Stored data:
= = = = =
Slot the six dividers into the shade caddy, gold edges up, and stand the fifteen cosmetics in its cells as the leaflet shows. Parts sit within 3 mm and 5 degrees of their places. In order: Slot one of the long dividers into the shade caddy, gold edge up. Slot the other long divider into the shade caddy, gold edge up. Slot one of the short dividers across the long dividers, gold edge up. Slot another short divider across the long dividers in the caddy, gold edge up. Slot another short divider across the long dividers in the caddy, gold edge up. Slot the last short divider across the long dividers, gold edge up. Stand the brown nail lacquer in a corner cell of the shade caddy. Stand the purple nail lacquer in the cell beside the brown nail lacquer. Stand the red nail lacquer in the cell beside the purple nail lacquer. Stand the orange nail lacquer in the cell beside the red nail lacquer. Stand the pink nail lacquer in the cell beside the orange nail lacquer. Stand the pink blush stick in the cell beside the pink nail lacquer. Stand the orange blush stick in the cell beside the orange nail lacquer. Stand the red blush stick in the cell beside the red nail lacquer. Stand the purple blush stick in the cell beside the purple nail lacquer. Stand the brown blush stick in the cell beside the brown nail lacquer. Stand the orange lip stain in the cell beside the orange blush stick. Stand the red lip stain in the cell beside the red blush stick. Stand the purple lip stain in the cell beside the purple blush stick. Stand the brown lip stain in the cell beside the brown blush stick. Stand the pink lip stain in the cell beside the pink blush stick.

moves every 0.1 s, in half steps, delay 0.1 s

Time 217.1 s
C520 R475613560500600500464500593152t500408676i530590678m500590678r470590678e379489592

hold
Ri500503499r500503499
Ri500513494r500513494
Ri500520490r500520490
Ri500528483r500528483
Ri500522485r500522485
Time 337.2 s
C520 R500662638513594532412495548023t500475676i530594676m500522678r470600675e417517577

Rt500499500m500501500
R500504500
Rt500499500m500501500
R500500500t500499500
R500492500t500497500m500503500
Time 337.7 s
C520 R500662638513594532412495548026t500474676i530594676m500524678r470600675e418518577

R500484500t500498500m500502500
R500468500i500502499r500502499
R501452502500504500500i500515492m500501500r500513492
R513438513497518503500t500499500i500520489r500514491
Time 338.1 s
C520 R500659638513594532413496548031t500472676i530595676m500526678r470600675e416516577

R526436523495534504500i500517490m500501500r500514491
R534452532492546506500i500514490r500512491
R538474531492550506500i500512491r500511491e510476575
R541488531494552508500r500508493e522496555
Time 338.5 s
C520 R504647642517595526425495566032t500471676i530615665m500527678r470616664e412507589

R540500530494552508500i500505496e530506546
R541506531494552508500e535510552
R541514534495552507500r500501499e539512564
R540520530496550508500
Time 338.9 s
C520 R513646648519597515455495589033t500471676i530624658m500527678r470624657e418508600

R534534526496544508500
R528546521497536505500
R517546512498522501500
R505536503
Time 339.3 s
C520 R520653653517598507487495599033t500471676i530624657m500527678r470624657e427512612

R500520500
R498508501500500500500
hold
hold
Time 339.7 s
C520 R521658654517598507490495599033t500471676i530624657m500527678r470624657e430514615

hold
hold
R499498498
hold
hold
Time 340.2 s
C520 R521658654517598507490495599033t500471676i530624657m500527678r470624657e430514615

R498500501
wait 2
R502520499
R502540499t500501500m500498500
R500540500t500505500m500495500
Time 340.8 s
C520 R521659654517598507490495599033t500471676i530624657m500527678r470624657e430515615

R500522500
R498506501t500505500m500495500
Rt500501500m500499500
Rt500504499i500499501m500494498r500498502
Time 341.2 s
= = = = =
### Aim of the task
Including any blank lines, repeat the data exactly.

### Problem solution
Slot the six dividers into the shade caddy, gold edges up, and stand the fifteen cosmetics in its cells as the leaflet shows. Parts sit within 3 mm and 5 degrees of their places. In order: Slot one of the long dividers into the shade caddy, gold edge up. Slot the other long divider into the shade caddy, gold edge up. Slot one of the short dividers across the long dividers, gold edge up. Slot another short divider across the long dividers in the caddy, gold edge up. Slot another short divider across the long dividers in the caddy, gold edge up. Slot the last short divider across the long dividers, gold edge up. Stand the brown nail lacquer in a corner cell of the shade caddy. Stand the purple nail lacquer in the cell beside the brown nail lacquer. Stand the red nail lacquer in the cell beside the purple nail lacquer. Stand the orange nail lacquer in the cell beside the red nail lacquer. Stand the pink nail lacquer in the cell beside the orange nail lacquer. Stand the pink blush stick in the cell beside the pink nail lacquer. Stand the orange blush stick in the cell beside the orange nail lacquer. Stand the red blush stick in the cell beside the red nail lacquer. Stand the purple blush stick in the cell beside the purple nail lacquer. Stand the brown blush stick in the cell beside the brown nail lacquer. Stand the orange lip stain in the cell beside the orange blush stick. Stand the red lip stain in the cell beside the red blush stick. Stand the purple lip stain in the cell beside the purple blush stick. Stand the brown lip stain in the cell beside the brown blush stick. Stand the pink lip stain in the cell beside the pink blush stick.

moves every 0.1 s, in half steps, delay 0.1 s

Time 217.1 s
C520 R475613560500600500464500593152t500408676i530590678m500590678r470590678e379489592

hold
Ri500503499r500503499
Ri500513494r500513494
Ri500520490r500520490
Ri500528483r500528483
Ri500522485r500522485
Time 337.2 s
C520 R500662638513594532412495548023t500475676i530594676m500522678r470600675e417517577

Rt500499500m500501500
R500504500
Rt500499500m500501500
R500500500t500499500
R500492500t500497500m500503500
Time 337.7 s
C520 R500662638513594532412495548026t500474676i530594676m500524678r470600675e418518577

R500484500t500498500m500502500
R500468500i500502499r500502499
R501452502500504500500i500515492m500501500r500513492
R513438513497518503500t500499500i500520489r500514491
Time 338.1 s
C520 R500659638513594532413496548031t500472676i530595676m500526678r470600675e416516577

R526436523495534504500i500517490m500501500r500514491
R534452532492546506500i500514490r500512491
R538474531492550506500i500512491r500511491e510476575
R541488531494552508500r500508493e522496555
Time 338.5 s
C520 R504647642517595526425495566032t500471676i530615665m500527678r470616664e412507589

R540500530494552508500i500505496e530506546
R541506531494552508500e535510552
R541514534495552507500r500501499e539512564
R540520530496550508500
Time 338.9 s
C520 R513646648519597515455495589033t500471676i530624658m500527678r470624657e418508600

R534534526496544508500
R528546521497536505500
R517546512498522501500
R505536503
Time 339.3 s
C520 R520653653517598507487495599033t500471676i530624657m500527678r470624657e427512612

R500520500
R498508501500500500500
hold
hold
Time 339.7 s
C520 R521658654517598507490495599033t500471676i530624657m500527678r470624657e430514615

hold
hold
R499498498
hold
hold
Time 340.2 s
C520 R521658654517598507490495599033t500471676i530624657m500527678r470624657e430514615

R498500501
wait 2
R502520499
R502540499t500501500m500498500
R500540500t500505500m500495500
Time 340.8 s
C520 R521659654517598507490495599033t500471676i530624657m500527678r470624657e430515615

R500522500
R498506501t500505500m500495500
Rt500501500m500499500
Rt500504499i500499501m500494498r500498502
Time 341.2 s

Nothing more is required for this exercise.